えー、長い前置きでした。前置きなの?って話ですが、本当にすみません。これで前置きです。ダラダラと長く続くので、本当に時間の無駄だと思われる皆様、私も本当に時間の無駄だと思いますので、迷わずここで閉じちゃってください!
それ(前の文章全部を指す指示語)で、無事家族でかなりのベスト位置にドカンとレジャーシートを広げた時に、私の細く長い戦いがゴングと共に終了した。
カーン!
タイの旅行へ行った五一の連休の前は6日連続勤務、後ろも6日連続勤務。政府の決めた日程です。調休と言って休みが動くんですよ。その次の週は息子の空手の試合で朝出て夜まで出ずっぱりだったし、今週に至っては、水曜と金曜と土曜に弁当作り、そして運動会!ちなみに今週は仕事もそこそこ多くて、定時に上がれなかった。
なんとか終わった。しんどかった。
で、20日ねずみ、頑張った自分にささやかなプレゼントをと、本当にささやかですがスタバにアイスラテを買いに行ったのです。
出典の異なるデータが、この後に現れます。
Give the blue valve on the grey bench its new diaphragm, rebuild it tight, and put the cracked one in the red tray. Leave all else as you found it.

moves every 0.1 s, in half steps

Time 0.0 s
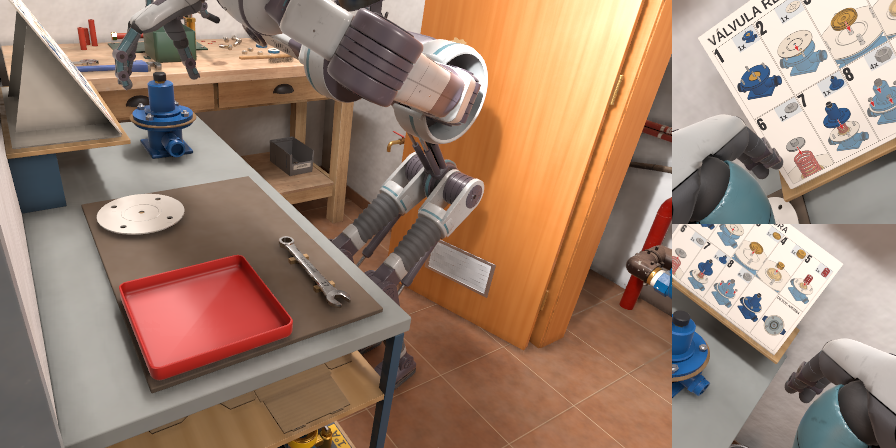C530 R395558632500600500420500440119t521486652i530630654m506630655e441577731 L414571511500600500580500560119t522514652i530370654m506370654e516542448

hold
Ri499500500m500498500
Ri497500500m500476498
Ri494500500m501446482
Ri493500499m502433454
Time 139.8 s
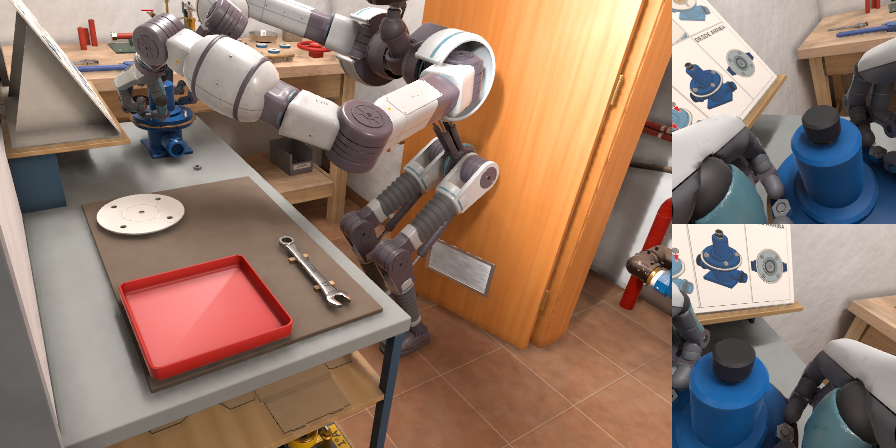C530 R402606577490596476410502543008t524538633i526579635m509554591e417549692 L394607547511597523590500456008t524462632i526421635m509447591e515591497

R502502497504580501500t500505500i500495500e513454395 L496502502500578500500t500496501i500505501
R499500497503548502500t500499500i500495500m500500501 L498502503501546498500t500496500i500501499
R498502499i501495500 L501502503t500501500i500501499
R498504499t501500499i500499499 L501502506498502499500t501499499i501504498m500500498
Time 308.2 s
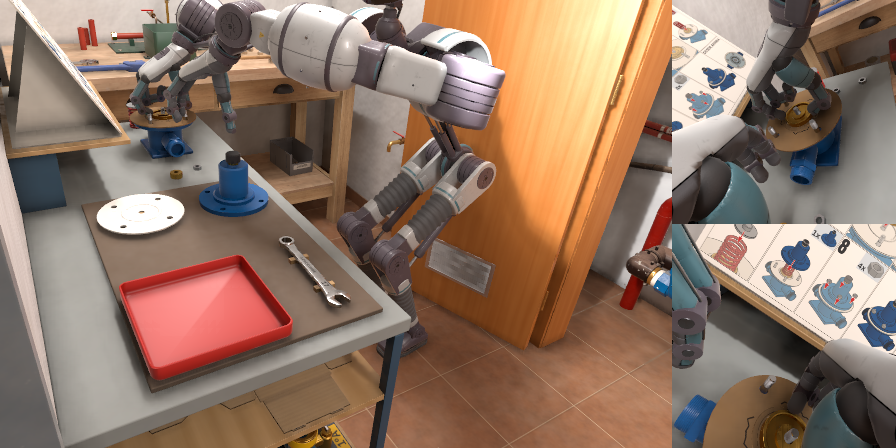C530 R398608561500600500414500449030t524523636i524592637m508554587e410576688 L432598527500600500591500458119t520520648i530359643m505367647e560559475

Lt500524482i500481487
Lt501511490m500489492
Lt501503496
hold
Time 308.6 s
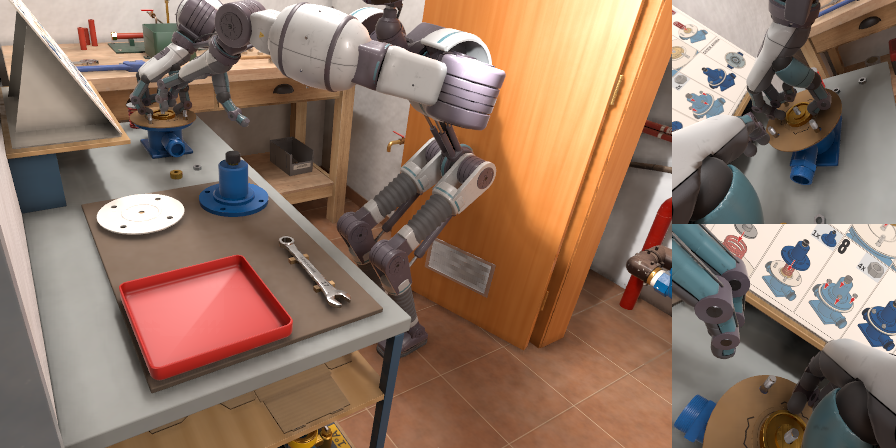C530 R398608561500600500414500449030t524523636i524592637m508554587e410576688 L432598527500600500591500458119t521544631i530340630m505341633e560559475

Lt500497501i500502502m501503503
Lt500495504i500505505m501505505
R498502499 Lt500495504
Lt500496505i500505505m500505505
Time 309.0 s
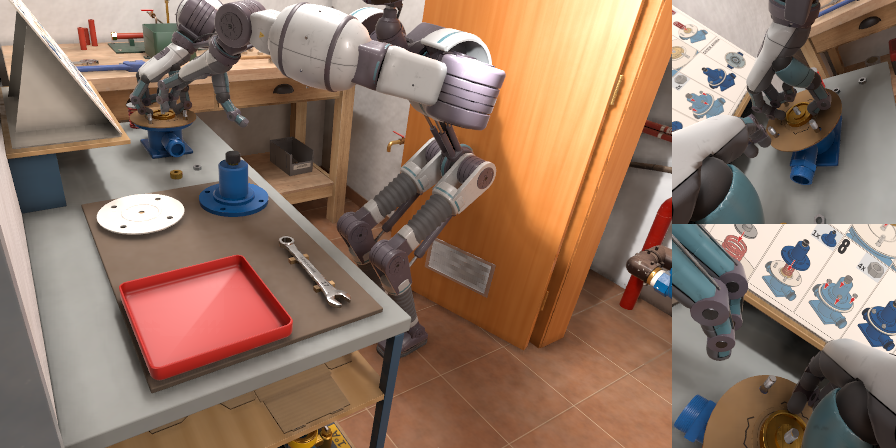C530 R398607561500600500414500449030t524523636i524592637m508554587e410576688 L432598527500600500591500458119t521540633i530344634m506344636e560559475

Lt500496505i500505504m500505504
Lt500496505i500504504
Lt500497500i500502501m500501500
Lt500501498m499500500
そこでここでも見つけたスタバ交換絵日記ノート。スタバでこの交換絵日記を見たら、コーヒーが出てくるまでの時間で絵を描くことにしている。大抵はその場にある何かを模写することにしている。なぜなら、コーヒーが出てくるまでの時間では模写ぐらいでなきゃ描きおわらないからだ。
今年はドラゴンイヤー。ドラゴン大好き中国人のためにスタバがデザインしたスタバカップがあり、そのドラゴンを模写することにした。ところが、今回の模写はいろんな問題があった。一つにペンが普通のボールペンで細かった。そして、カップが置かれていたのが遠かった。細かなラインが見て取れない。
太いペンでなら、線を引っ張る方向性にそれなりのセンスがあれば絵は誤魔化せるものですが、細いラインの方が難しい。(本当に絵が上手い人が描いた太い線と素人が描いた線にはセンスの違いが如実に現れます。達人レベルの話をしているのではなくて、もっと低レベルな部分での話です)細いラインでカッコよく見せるには、いっぱい描き込まないとダメですが、時間もないし、それに、カップが遠くてその形の良さの部分を見て取れなかった。一番最初の形を取り損ないました。
だから、模写に失敗しました。失敗したけど上げてみた。絵には長い、長ーい、ブランクがあります。上手く描けないけど、コーヒーが来るまでの間だけ、昔を思い出しながら描く短いお絵描きが嫌いではない。
「好溜!」
「どうも」
スタバのお兄ちゃんに「かっけえ」くらいのノリの褒め言葉をもらった。素朴な人だ。これは失敗作だぞと。ちなみに はおりう と言われましたが、中国人の若者は いいね! という意味で 666 という数字をよく使う。この6は発音が りう で 元々の言葉は 溜 から来てると認識している。
自分の中国語は生活の中で耳で拾って覚えたものが多く、文字で書けないことがよくあるのです。仕事で使う単語以外は、こんなふうに感覚で理解しています。
言葉ってたくさんあるんですよねぇ。中国は漢字が生まれた国でもあるし、字を大事にする国ですよねぇ。もうちょっと頑張って勉強しろってか?引退したらやるよ。
あんまりにも上手く描けなかったから、チャイナドラゴン、リベンジでお絵描きするか?今年はドラゴンイヤーでもあるしね。その時は、書き味のいいペンで描こう。